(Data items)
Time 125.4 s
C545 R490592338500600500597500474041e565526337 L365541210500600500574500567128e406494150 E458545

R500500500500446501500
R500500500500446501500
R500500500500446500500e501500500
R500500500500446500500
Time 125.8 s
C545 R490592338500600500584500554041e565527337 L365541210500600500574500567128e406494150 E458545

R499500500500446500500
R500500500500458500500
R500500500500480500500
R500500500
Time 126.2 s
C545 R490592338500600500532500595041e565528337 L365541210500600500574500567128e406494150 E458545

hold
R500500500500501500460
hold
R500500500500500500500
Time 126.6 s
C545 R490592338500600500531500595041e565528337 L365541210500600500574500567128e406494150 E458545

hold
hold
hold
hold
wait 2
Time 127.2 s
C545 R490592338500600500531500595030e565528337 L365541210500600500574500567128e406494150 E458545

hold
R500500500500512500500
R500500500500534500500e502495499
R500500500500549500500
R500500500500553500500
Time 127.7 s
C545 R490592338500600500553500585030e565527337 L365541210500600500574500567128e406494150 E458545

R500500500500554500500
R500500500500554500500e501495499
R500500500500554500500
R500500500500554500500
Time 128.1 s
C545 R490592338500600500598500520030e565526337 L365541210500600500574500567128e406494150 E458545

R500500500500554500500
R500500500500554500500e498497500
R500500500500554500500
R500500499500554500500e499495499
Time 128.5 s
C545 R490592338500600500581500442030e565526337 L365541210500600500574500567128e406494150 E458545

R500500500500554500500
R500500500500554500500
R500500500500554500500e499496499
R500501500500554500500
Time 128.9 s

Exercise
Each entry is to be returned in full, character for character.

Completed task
Time 125.4 s
C545 R490592338500600500597500474041e565526337 L365541210500600500574500567128e406494150 E458545

R500500500500446501500
R500500500500446501500
R500500500500446500500e501500500
R500500500500446500500
Time 125.8 s
C545 R490592338500600500584500554041e565527337 L365541210500600500574500567128e406494150 E458545

R499500500500446500500
R500500500500458500500
R500500500500480500500
R500500500
Time 126.2 s
C545 R490592338500600500532500595041e565528337 L365541210500600500574500567128e406494150 E458545

hold
R500500500500501500460
hold
R500500500500500500500
Time 126.6 s
C545 R490592338500600500531500595041e565528337 L365541210500600500574500567128e406494150 E458545

hold
hold
hold
hold
wait 2
Time 127.2 s
C545 R490592338500600500531500595030e565528337 L365541210500600500574500567128e406494150 E458545

hold
R500500500500512500500
R500500500500534500500e502495499
R500500500500549500500
R500500500500553500500
Time 127.7 s
C545 R490592338500600500553500585030e565527337 L365541210500600500574500567128e406494150 E458545

R500500500500554500500
R500500500500554500500e501495499
R500500500500554500500
R500500500500554500500
Time 128.1 s
C545 R490592338500600500598500520030e565526337 L365541210500600500574500567128e406494150 E458545

R500500500500554500500
R500500500500554500500e498497500
R500500500500554500500
R500500499500554500500e499495499
Time 128.5 s
C545 R490592338500600500581500442030e565526337 L365541210500600500574500567128e406494150 E458545

R500500500500554500500
R500500500500554500500
R500500500500554500500e499496499
R500501500500554500500
Time 128.9 s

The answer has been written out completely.